Hacker News new | ask | show | jobs
by ProjectArcturis 275 days ago
I'm confused why this is addressed to Azure instead of OpenAI. Isn't Azure just offering a wrapper around chatGPT?

That said, I would also love to see some examples or data, instead of just "it's getting worse".

2 comments

I know that OpenAI has made computing deals with other companies, and as time goes on, the percentage of inference that they run their models on will shift, but I doubt that much, if any, of that has moved from Microsoft Azure data centers yet, so that's not a reason for difference in model performance.

With that said, Microsoft has a different level of responsibility, both to its customers and to its stakeholders, to provide safety than OpenAI or any other frontier provider. That's not a criticism of OpenAI or Anthropic or anyone else, who I believe are all trying their best to provide safe usage. (Well, other than xAI and Grok, for which the lack of safety is a feature, not a bug.)

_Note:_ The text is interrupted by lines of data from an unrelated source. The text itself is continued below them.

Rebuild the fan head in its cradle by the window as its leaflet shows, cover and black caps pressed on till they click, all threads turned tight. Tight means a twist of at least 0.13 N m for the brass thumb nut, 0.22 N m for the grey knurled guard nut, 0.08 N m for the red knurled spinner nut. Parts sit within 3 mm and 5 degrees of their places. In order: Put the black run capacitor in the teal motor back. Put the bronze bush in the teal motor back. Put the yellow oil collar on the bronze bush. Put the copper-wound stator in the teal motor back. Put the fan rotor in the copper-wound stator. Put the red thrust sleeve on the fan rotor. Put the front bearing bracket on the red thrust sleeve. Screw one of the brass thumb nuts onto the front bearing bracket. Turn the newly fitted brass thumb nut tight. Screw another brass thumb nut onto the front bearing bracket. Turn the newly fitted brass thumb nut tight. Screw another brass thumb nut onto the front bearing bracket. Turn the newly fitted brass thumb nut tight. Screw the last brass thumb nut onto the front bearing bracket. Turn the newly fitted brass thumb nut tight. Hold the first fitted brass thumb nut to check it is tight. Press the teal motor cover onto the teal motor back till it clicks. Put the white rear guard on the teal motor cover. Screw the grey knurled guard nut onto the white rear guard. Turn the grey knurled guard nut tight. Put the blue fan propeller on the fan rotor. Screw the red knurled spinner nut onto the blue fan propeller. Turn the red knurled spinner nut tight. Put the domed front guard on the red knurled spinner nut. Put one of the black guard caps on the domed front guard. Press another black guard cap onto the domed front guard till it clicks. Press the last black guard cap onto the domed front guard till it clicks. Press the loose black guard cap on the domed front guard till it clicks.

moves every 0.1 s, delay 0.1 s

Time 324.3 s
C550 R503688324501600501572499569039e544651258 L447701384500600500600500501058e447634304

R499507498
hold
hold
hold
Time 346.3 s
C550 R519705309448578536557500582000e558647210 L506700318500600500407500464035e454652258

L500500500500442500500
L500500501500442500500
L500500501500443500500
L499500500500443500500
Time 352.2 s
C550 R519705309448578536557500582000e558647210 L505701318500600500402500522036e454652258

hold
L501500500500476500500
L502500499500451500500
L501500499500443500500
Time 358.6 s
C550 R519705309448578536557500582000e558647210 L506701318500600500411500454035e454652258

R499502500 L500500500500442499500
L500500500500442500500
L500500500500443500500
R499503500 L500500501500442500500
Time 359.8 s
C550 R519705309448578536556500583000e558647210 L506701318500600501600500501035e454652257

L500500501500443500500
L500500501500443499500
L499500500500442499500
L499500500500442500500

The risk to Microsoft of getting this wrong is simply higher than it is for other companies, and what's why they have a strong focus on Responsible AI (RAI) [1]. I don't know the details, but I have to assume there's a layer of RAI processing on models through Azure OpenAI that's not there for just using OpenAI models directly through the OpenAI API. That layer is valuable for the companies who choose to run their inference through Azure, who also want to maximize safety.

I wonder if that's where some of the observed changes are coming from. I hope the commenter posts their proof for further inspection. It would help everyone.

[1]: https://www.microsoft.com/en-us/ai/responsible-ai

I don't remember where I saw it, but I remember a claim that Azure hosted models performed poorer than those hosted by openAI.
Explains why the enterprise copilot ChatGPT wrapper that they shoehorn into every piece of office365 performs worse than a badly configured local LLM.
They most definitely do. They have been lobotomized in some way to be ultra corporate friendly. I can only use their M365 Copilot at work and it's absolute dogshit at writing code more than maybe 100 lines. It can barely write correct PowerShell. Luckily, I really only need it for quick and dirty short PS scripts.
I agree. I asked it for some help refactoring a database and some of the SQL is quite broken. It also doesn't help that their streaming code is broken so LLM responses sometimes end up broken in the web browser (both Firefox and Edge so it is not a browser issue), so you need to refresh after a response to make sure the LLMs response was not an indication of a drunk LLM.